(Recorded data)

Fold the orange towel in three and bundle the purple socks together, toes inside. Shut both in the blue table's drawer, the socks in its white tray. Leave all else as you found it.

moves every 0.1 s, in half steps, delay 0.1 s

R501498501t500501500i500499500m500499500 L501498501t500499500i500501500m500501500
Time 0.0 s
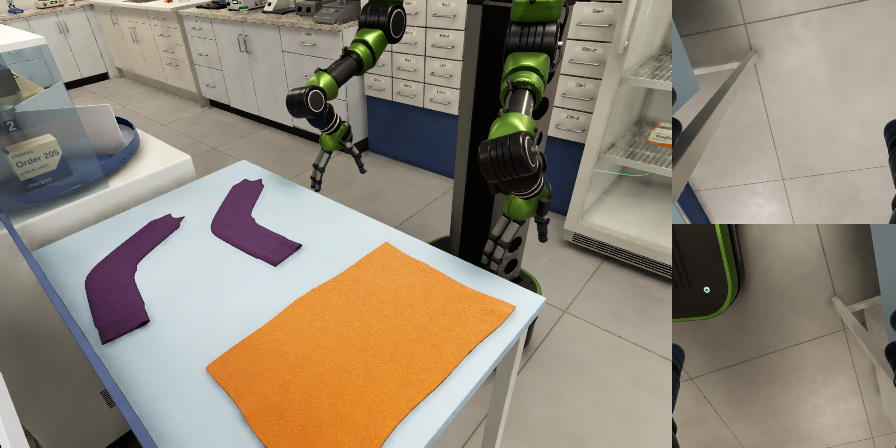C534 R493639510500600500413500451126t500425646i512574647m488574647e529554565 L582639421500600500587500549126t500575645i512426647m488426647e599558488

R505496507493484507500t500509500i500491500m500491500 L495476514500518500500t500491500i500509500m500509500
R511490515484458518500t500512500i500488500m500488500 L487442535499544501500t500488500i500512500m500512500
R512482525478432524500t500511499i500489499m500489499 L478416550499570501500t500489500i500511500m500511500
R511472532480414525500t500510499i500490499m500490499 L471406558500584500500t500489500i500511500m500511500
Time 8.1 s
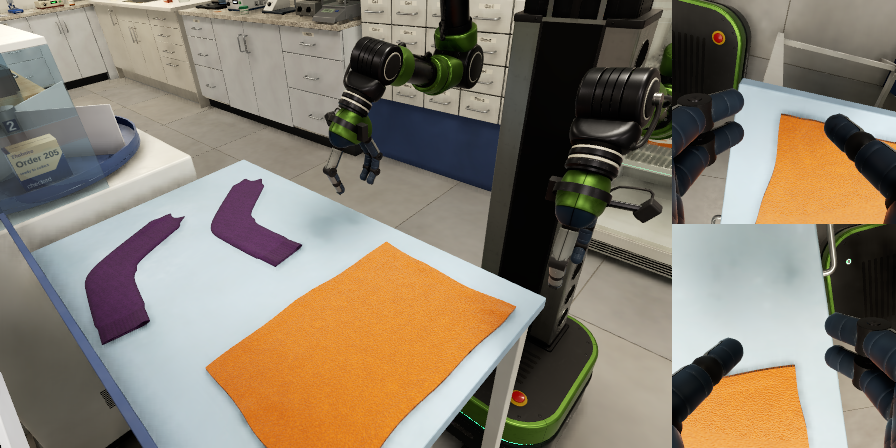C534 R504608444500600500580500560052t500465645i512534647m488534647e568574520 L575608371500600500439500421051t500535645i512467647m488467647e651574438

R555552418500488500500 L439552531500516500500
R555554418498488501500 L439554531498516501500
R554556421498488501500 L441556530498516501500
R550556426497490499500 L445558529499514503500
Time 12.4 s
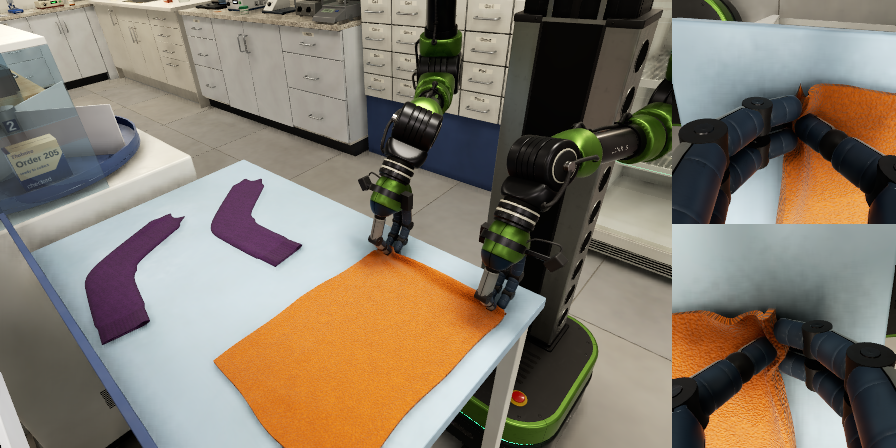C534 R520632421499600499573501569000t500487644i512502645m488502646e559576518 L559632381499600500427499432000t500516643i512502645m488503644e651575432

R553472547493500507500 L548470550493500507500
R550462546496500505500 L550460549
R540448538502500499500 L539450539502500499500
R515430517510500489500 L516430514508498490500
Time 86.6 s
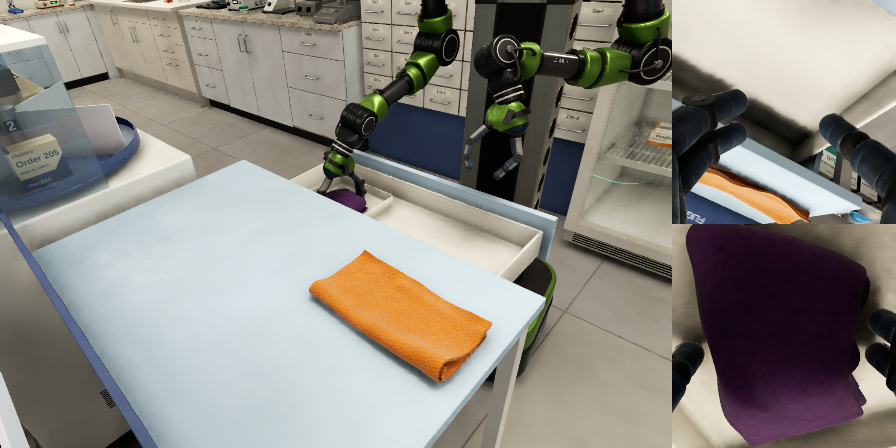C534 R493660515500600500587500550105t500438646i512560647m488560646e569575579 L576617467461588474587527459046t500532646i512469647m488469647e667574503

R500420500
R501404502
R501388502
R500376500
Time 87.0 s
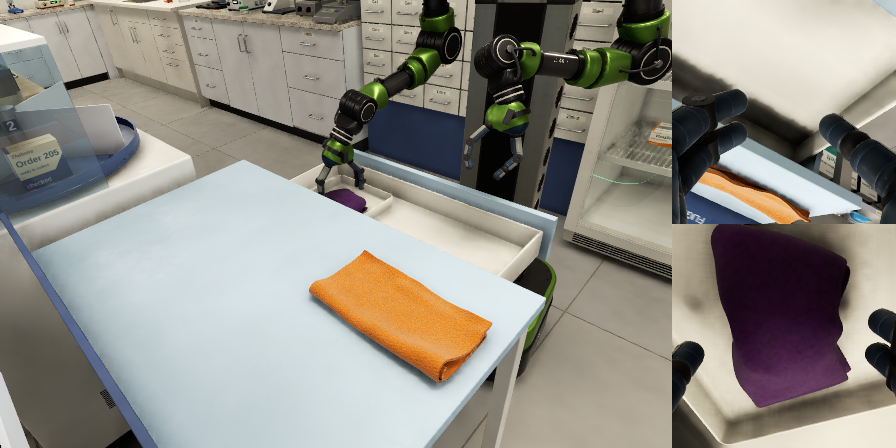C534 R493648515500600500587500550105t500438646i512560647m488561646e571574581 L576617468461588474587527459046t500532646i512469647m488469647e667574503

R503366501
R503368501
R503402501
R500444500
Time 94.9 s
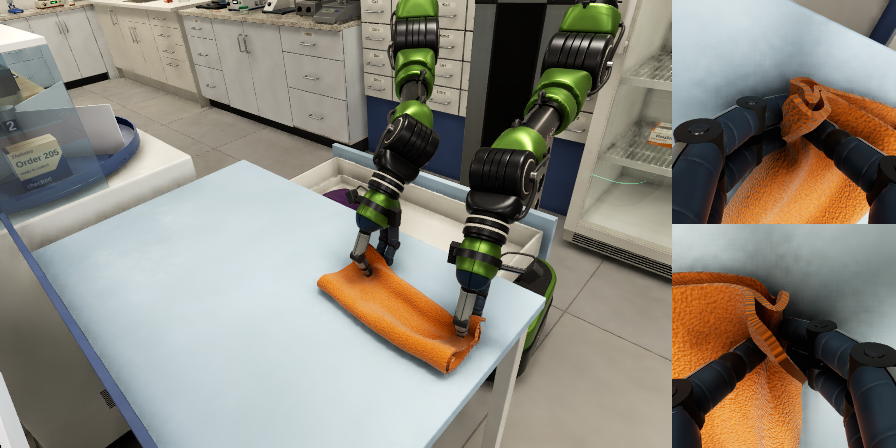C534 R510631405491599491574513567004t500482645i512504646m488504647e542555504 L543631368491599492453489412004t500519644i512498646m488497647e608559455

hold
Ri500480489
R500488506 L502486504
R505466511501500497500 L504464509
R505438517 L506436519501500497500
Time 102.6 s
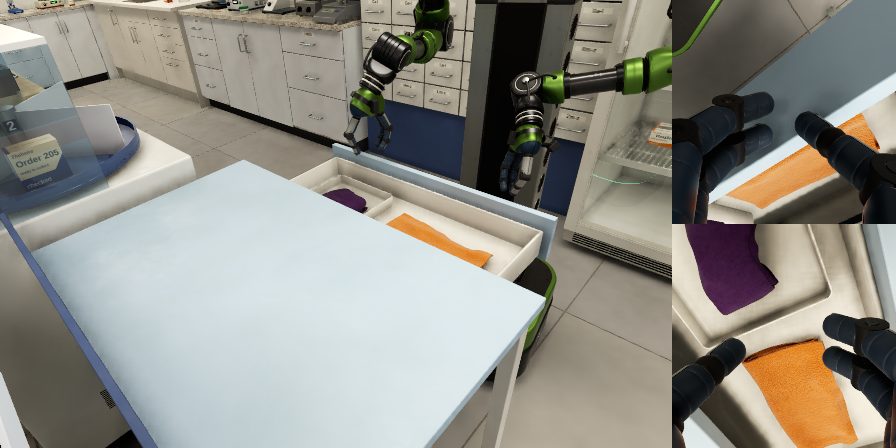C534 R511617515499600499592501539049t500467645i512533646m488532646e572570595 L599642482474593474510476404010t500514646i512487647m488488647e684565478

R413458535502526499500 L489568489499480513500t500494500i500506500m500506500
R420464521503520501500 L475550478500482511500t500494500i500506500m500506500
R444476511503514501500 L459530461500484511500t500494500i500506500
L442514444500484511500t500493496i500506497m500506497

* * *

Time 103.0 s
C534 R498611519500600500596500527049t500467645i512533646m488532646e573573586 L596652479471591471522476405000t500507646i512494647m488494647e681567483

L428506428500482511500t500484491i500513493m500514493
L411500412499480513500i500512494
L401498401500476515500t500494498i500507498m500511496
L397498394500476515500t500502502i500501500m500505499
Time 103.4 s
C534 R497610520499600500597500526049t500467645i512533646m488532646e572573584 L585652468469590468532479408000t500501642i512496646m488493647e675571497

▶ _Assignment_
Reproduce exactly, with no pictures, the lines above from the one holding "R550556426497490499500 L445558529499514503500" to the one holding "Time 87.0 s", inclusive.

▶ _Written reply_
R550556426497490499500 L445558529499514503500
Time 12.4 s
C534 R520632421499600499573501569000t500487644i512502645m488502646e559576518 L559632381499600500427499432000t500516643i512502645m488503644e651575432

R553472547493500507500 L548470550493500507500
R550462546496500505500 L550460549
R540448538502500499500 L539450539502500499500
R515430517510500489500 L516430514508498490500
Time 86.6 s
C534 R493660515500600500587500550105t500438646i512560647m488560646e569575579 L576617467461588474587527459046t500532646i512469647m488469647e667574503

R500420500
R501404502
R501388502
R500376500
Time 87.0 s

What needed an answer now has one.